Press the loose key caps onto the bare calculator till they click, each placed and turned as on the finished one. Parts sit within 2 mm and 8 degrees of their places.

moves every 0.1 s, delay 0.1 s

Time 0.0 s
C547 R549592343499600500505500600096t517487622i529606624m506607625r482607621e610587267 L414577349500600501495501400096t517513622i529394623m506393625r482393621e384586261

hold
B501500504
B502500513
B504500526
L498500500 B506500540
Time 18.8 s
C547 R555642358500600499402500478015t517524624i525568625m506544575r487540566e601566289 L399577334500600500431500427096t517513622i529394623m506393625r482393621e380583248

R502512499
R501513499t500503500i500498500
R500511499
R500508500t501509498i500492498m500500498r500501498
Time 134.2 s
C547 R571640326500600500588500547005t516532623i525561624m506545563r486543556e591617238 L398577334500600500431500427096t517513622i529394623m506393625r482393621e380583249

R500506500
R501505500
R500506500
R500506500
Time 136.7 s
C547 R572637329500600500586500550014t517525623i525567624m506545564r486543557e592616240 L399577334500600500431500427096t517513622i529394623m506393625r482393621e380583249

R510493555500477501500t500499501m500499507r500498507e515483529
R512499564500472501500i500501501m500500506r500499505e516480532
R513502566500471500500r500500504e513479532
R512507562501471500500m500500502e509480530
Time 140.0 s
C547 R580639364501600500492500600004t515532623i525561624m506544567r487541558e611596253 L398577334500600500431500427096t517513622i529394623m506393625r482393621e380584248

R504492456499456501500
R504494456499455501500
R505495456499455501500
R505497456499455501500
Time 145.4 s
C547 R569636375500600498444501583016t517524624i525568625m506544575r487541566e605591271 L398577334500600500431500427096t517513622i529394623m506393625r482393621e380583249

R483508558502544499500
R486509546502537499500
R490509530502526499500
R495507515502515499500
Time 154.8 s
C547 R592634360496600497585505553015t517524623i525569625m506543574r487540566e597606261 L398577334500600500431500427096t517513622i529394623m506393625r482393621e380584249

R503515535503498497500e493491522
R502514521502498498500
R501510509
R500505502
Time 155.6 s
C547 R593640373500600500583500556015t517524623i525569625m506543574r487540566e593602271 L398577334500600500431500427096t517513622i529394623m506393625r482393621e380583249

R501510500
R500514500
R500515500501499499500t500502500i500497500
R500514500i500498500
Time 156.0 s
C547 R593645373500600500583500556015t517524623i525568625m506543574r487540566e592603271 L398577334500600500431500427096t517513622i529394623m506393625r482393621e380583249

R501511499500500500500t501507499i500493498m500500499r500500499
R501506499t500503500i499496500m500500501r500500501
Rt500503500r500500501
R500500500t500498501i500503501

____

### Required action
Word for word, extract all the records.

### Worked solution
Press the loose key caps onto the bare calculator till they click, each placed and turned as on the finished one. Parts sit within 2 mm and 8 degrees of their places.

moves every 0.1 s, delay 0.1 s

Time 0.0 s
C547 R549592343499600500505500600096t517487622i529606624m506607625r482607621e610587267 L414577349500600501495501400096t517513622i529394623m506393625r482393621e384586261

hold
B501500504
B502500513
B504500526
L498500500 B506500540
Time 18.8 s
C547 R555642358500600499402500478015t517524624i525568625m506544575r487540566e601566289 L399577334500600500431500427096t517513622i529394623m506393625r482393621e380583248

R502512499
R501513499t500503500i500498500
R500511499
R500508500t501509498i500492498m500500498r500501498
Time 134.2 s
C547 R571640326500600500588500547005t516532623i525561624m506545563r486543556e591617238 L398577334500600500431500427096t517513622i529394623m506393625r482393621e380583249

R500506500
R501505500
R500506500
R500506500
Time 136.7 s
C547 R572637329500600500586500550014t517525623i525567624m506545564r486543557e592616240 L399577334500600500431500427096t517513622i529394623m506393625r482393621e380583249

R510493555500477501500t500499501m500499507r500498507e515483529
R512499564500472501500i500501501m500500506r500499505e516480532
R513502566500471500500r500500504e513479532
R512507562501471500500m500500502e509480530
Time 140.0 s
C547 R580639364501600500492500600004t515532623i525561624m506544567r487541558e611596253 L398577334500600500431500427096t517513622i529394623m506393625r482393621e380584248

R504492456499456501500
R504494456499455501500
R505495456499455501500
R505497456499455501500
Time 145.4 s
C547 R569636375500600498444501583016t517524624i525568625m506544575r487541566e605591271 L398577334500600500431500427096t517513622i529394623m506393625r482393621e380583249

R483508558502544499500
R486509546502537499500
R490509530502526499500
R495507515502515499500
Time 154.8 s
C547 R592634360496600497585505553015t517524623i525569625m506543574r487540566e597606261 L398577334500600500431500427096t517513622i529394623m506393625r482393621e380584249

R503515535503498497500e493491522
R502514521502498498500
R501510509
R500505502
Time 155.6 s
C547 R593640373500600500583500556015t517524623i525569625m506543574r487540566e593602271 L398577334500600500431500427096t517513622i529394623m506393625r482393621e380583249

R501510500
R500514500
R500515500501499499500t500502500i500497500
R500514500i500498500
Time 156.0 s
C547 R593645373500600500583500556015t517524623i525568625m506543574r487540566e592603271 L398577334500600500431500427096t517513622i529394623m506393625r482393621e380583249

R501511499500500500500t501507499i500493498m500500499r500500499
R501506499t500503500i499496500m500500501r500500501
Rt500503500r500500501
R500500500t500498501i500503501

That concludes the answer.